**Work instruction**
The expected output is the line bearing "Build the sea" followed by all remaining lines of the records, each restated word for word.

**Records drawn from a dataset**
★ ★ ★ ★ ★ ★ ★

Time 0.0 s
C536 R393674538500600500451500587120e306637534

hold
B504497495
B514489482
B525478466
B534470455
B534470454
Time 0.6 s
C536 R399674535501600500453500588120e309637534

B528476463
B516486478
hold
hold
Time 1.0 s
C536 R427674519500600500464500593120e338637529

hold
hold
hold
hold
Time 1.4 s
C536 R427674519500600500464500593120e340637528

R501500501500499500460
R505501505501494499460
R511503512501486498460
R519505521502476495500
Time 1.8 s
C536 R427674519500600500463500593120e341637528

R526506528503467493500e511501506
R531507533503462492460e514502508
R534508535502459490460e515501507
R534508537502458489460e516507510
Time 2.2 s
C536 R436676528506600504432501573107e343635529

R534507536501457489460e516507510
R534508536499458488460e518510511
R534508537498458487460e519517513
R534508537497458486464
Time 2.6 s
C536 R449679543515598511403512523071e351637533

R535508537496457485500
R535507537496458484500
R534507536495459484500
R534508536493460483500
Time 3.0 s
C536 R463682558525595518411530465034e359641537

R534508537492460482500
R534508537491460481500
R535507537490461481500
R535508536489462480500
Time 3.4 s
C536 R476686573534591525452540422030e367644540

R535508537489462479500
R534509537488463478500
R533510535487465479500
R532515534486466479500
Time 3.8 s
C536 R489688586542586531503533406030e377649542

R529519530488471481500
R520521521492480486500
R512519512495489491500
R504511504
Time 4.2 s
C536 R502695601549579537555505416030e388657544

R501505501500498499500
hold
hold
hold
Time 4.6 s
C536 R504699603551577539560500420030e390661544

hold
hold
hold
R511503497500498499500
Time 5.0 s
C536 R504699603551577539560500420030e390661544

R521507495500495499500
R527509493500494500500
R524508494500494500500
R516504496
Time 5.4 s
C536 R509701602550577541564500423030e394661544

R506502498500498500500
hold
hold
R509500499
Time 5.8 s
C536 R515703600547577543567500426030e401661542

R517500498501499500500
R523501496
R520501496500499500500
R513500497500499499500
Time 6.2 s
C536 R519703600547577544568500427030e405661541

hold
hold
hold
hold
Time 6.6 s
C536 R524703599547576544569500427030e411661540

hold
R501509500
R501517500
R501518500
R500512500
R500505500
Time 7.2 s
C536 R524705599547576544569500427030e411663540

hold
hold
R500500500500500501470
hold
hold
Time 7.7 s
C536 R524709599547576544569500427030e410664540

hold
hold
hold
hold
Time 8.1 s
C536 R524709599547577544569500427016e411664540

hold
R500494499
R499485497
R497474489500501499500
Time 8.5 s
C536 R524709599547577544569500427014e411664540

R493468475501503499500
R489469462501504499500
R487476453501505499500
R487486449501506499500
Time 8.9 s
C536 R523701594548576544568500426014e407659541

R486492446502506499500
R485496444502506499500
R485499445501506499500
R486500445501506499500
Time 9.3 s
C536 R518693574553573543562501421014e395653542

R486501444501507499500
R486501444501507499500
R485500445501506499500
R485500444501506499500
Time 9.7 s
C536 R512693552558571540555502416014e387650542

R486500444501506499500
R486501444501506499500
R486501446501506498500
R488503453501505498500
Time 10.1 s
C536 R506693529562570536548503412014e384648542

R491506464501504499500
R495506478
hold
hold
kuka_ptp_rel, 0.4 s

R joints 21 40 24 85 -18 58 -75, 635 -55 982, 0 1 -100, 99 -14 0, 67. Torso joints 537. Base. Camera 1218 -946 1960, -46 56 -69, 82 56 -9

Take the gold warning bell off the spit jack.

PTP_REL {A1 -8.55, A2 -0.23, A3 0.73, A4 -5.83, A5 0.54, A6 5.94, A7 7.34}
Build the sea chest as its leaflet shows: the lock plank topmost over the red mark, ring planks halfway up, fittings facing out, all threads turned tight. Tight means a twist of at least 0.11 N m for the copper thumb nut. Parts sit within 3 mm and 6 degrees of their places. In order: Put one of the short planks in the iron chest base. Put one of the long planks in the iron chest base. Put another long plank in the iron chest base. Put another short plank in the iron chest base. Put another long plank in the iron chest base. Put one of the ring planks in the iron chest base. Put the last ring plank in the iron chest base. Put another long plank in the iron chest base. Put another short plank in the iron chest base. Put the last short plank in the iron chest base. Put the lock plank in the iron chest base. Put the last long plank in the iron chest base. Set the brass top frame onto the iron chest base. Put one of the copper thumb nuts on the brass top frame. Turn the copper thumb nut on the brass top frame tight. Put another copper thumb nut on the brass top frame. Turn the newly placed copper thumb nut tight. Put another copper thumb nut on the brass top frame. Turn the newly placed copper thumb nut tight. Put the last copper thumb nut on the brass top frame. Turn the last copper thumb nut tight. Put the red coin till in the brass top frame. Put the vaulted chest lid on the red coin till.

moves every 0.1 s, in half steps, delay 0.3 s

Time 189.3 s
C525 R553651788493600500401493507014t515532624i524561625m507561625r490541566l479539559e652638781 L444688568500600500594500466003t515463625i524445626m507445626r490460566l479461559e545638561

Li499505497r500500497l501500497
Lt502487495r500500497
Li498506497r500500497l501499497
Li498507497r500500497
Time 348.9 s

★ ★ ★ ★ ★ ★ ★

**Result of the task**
Build the sea chest as its leaflet shows: the lock plank topmost over the red mark, ring planks halfway up, fittings facing out, all threads turned tight. Tight means a twist of at least 0.11 N m for the copper thumb nut. Parts sit within 3 mm and 6 degrees of their places. In order: Put one of the short planks in the iron chest base. Put one of the long planks in the iron chest base. Put another long plank in the iron chest base. Put another short plank in the iron chest base. Put another long plank in the iron chest base. Put one of the ring planks in the iron chest base. Put the last ring plank in the iron chest base. Put another long plank in the iron chest base. Put another short plank in the iron chest base. Put the last short plank in the iron chest base. Put the lock plank in the iron chest base. Put the last long plank in the iron chest base. Set the brass top frame onto the iron chest base. Put one of the copper thumb nuts on the brass top frame. Turn the copper thumb nut on the brass top frame tight. Put another copper thumb nut on the brass top frame. Turn the newly placed copper thumb nut tight. Put another copper thumb nut on the brass top frame. Turn the newly placed copper thumb nut tight. Put the last copper thumb nut on the brass top frame. Turn the last copper thumb nut tight. Put the red coin till in the brass top frame. Put the vaulted chest lid on the red coin till.

moves every 0.1 s, in half steps, delay 0.3 s

Time 189.3 s
C525 R553651788493600500401493507014t515532624i524561625m507561625r490541566l479539559e652638781 L444688568500600500594500466003t515463625i524445626m507445626r490460566l479461559e545638561

Li499505497r500500497l501500497
Lt502487495r500500497
Li498506497r500500497l501499497
Li498507497r500500497
Time 348.9 s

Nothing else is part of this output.